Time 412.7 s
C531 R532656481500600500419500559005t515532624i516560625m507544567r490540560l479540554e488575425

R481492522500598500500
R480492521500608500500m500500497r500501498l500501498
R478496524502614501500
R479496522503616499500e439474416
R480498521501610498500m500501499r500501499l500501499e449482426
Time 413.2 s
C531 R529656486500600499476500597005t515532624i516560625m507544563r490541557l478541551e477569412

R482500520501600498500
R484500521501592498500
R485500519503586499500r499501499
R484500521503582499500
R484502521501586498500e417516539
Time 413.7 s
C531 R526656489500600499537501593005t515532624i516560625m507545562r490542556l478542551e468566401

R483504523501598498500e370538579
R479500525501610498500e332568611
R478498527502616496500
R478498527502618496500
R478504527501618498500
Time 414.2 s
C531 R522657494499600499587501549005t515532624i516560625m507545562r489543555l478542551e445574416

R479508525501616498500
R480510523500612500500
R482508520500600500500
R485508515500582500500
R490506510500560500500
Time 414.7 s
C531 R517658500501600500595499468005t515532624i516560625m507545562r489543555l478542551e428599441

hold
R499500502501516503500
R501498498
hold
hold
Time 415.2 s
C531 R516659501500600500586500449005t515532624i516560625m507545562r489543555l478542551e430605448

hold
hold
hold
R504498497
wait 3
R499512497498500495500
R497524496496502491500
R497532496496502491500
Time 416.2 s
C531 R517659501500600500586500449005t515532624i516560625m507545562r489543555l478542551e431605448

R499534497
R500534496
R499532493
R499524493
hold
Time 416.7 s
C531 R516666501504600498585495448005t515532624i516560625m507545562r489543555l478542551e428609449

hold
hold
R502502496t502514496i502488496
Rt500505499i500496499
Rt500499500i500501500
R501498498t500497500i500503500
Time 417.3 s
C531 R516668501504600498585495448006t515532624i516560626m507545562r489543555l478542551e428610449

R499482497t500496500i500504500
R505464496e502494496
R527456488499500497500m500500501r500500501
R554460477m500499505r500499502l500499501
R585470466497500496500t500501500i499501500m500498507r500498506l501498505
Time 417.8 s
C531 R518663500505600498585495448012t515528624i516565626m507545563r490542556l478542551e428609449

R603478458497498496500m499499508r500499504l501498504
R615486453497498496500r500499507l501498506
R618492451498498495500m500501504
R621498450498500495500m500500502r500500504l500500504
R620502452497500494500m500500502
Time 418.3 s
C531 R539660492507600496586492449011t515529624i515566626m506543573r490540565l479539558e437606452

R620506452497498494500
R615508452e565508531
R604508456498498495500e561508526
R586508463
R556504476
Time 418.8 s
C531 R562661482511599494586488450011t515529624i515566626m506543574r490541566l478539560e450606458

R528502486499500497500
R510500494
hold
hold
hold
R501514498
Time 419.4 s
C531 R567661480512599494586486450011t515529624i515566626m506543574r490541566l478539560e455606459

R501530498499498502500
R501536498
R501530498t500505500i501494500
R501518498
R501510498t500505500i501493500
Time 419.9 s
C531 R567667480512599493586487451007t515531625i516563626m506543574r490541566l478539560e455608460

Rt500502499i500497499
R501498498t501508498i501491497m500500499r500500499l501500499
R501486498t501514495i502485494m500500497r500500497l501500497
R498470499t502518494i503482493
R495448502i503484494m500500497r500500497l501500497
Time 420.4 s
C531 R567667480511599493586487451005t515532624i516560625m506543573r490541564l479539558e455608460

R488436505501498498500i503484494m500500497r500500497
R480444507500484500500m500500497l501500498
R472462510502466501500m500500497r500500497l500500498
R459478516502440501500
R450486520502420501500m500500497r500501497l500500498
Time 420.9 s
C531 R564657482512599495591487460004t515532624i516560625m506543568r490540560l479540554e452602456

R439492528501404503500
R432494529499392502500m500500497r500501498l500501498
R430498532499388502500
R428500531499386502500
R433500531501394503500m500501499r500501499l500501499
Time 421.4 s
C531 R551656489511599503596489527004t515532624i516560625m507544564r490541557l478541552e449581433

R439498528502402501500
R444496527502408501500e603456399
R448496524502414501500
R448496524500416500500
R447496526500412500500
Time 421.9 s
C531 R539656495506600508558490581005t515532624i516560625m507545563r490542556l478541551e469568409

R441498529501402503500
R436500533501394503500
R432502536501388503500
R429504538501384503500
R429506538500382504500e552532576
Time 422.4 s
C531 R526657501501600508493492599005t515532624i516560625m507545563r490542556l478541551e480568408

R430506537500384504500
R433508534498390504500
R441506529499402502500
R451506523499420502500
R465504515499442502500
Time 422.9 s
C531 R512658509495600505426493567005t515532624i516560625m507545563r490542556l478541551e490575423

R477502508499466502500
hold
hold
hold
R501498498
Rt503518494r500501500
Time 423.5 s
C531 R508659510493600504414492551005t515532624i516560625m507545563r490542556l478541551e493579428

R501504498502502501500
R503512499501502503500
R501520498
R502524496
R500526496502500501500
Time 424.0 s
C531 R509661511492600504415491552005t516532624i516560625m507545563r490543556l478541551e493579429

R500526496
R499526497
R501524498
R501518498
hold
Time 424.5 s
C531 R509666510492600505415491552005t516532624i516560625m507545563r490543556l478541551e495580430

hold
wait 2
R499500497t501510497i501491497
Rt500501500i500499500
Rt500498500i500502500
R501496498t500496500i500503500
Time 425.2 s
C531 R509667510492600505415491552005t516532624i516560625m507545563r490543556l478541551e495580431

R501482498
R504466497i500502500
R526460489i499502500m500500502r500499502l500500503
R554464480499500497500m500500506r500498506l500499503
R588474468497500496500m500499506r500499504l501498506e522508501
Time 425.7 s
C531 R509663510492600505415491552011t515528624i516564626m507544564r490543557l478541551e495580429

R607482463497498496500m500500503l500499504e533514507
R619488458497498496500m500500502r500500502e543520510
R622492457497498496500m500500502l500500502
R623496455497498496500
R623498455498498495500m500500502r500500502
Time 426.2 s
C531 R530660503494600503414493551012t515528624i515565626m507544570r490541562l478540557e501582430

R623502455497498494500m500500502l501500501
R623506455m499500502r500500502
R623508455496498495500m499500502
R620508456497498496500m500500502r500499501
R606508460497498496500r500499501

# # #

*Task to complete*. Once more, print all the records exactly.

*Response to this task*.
Time 412.7 s
C531 R532656481500600500419500559005t515532624i516560625m507544567r490540560l479540554e488575425

R481492522500598500500
R480492521500608500500m500500497r500501498l500501498
R478496524502614501500
R479496522503616499500e439474416
R480498521501610498500m500501499r500501499l500501499e449482426
Time 413.2 s
C531 R529656486500600499476500597005t515532624i516560625m507544563r490541557l478541551e477569412

R482500520501600498500
R484500521501592498500
R485500519503586499500r499501499
R484500521503582499500
R484502521501586498500e417516539
Time 413.7 s
C531 R526656489500600499537501593005t515532624i516560625m507545562r490542556l478542551e468566401

R483504523501598498500e370538579
R479500525501610498500e332568611
R478498527502616496500
R478498527502618496500
R478504527501618498500
Time 414.2 s
C531 R522657494499600499587501549005t515532624i516560625m507545562r489543555l478542551e445574416

R479508525501616498500
R480510523500612500500
R482508520500600500500
R485508515500582500500
R490506510500560500500
Time 414.7 s
C531 R517658500501600500595499468005t515532624i516560625m507545562r489543555l478542551e428599441

hold
R499500502501516503500
R501498498
hold
hold
Time 415.2 s
C531 R516659501500600500586500449005t515532624i516560625m507545562r489543555l478542551e430605448

hold
hold
hold
R504498497
wait 3
R499512497498500495500
R497524496496502491500
R497532496496502491500
Time 416.2 s
C531 R517659501500600500586500449005t515532624i516560625m507545562r489543555l478542551e431605448

R499534497
R500534496
R499532493
R499524493
hold
Time 416.7 s
C531 R516666501504600498585495448005t515532624i516560625m507545562r489543555l478542551e428609449

hold
hold
R502502496t502514496i502488496
Rt500505499i500496499
Rt500499500i500501500
R501498498t500497500i500503500
Time 417.3 s
C531 R516668501504600498585495448006t515532624i516560626m507545562r489543555l478542551e428610449

R499482497t500496500i500504500
R505464496e502494496
R527456488499500497500m500500501r500500501
R554460477m500499505r500499502l500499501
R585470466497500496500t500501500i499501500m500498507r500498506l501498505
Time 417.8 s
C531 R518663500505600498585495448012t515528624i516565626m507545563r490542556l478542551e428609449

R603478458497498496500m499499508r500499504l501498504
R615486453497498496500r500499507l501498506
R618492451498498495500m500501504
R621498450498500495500m500500502r500500504l500500504
R620502452497500494500m500500502
Time 418.3 s
C531 R539660492507600496586492449011t515529624i515566626m506543573r490540565l479539558e437606452

R620506452497498494500
R615508452e565508531
R604508456498498495500e561508526
R586508463
R556504476
Time 418.8 s
C531 R562661482511599494586488450011t515529624i515566626m506543574r490541566l478539560e450606458

R528502486499500497500
R510500494
hold
hold
hold
R501514498
Time 419.4 s
C531 R567661480512599494586486450011t515529624i515566626m506543574r490541566l478539560e455606459

R501530498499498502500
R501536498
R501530498t500505500i501494500
R501518498
R501510498t500505500i501493500
Time 419.9 s
C531 R567667480512599493586487451007t515531625i516563626m506543574r490541566l478539560e455608460

Rt500502499i500497499
R501498498t501508498i501491497m500500499r500500499l501500499
R501486498t501514495i502485494m500500497r500500497l501500497
R498470499t502518494i503482493
R495448502i503484494m500500497r500500497l501500497
Time 420.4 s
C531 R567667480511599493586487451005t515532624i516560625m506543573r490541564l479539558e455608460

R488436505501498498500i503484494m500500497r500500497
R480444507500484500500m500500497l501500498
R472462510502466501500m500500497r500500497l500500498
R459478516502440501500
R450486520502420501500m500500497r500501497l500500498
Time 420.9 s
C531 R564657482512599495591487460004t515532624i516560625m506543568r490540560l479540554e452602456

R439492528501404503500
R432494529499392502500m500500497r500501498l500501498
R430498532499388502500
R428500531499386502500
R433500531501394503500m500501499r500501499l500501499
Time 421.4 s
C531 R551656489511599503596489527004t515532624i516560625m507544564r490541557l478541552e449581433

R439498528502402501500
R444496527502408501500e603456399
R448496524502414501500
R448496524500416500500
R447496526500412500500
Time 421.9 s
C531 R539656495506600508558490581005t515532624i516560625m507545563r490542556l478541551e469568409

R441498529501402503500
R436500533501394503500
R432502536501388503500
R429504538501384503500
R429506538500382504500e552532576
Time 422.4 s
C531 R526657501501600508493492599005t515532624i516560625m507545563r490542556l478541551e480568408

R430506537500384504500
R433508534498390504500
R441506529499402502500
R451506523499420502500
R465504515499442502500
Time 422.9 s
C531 R512658509495600505426493567005t515532624i516560625m507545563r490542556l478541551e490575423

R477502508499466502500
hold
hold
hold
R501498498
Rt503518494r500501500
Time 423.5 s
C531 R508659510493600504414492551005t515532624i516560625m507545563r490542556l478541551e493579428

R501504498502502501500
R503512499501502503500
R501520498
R502524496
R500526496502500501500
Time 424.0 s
C531 R509661511492600504415491552005t516532624i516560625m507545563r490543556l478541551e493579429

R500526496
R499526497
R501524498
R501518498
hold
Time 424.5 s
C531 R509666510492600505415491552005t516532624i516560625m507545563r490543556l478541551e495580430

hold
wait 2
R499500497t501510497i501491497
Rt500501500i500499500
Rt500498500i500502500
R501496498t500496500i500503500
Time 425.2 s
C531 R509667510492600505415491552005t516532624i516560625m507545563r490543556l478541551e495580431

R501482498
R504466497i500502500
R526460489i499502500m500500502r500499502l500500503
R554464480499500497500m500500506r500498506l500499503
R588474468497500496500m500499506r500499504l501498506e522508501
Time 425.7 s
C531 R509663510492600505415491552011t515528624i516564626m507544564r490543557l478541551e495580429

R607482463497498496500m500500503l500499504e533514507
R619488458497498496500m500500502r500500502e543520510
R622492457497498496500m500500502l500500502
R623496455497498496500
R623498455498498495500m500500502r500500502
Time 426.2 s
C531 R530660503494600503414493551012t515528624i515565626m507544570r490541562l478540557e501582430

R623502455497498494500m500500502l501500501
R623506455m499500502r500500502
R623508455496498495500m499500502
R620508456497498496500m500500502r500499501
R606508460497498496500r500499501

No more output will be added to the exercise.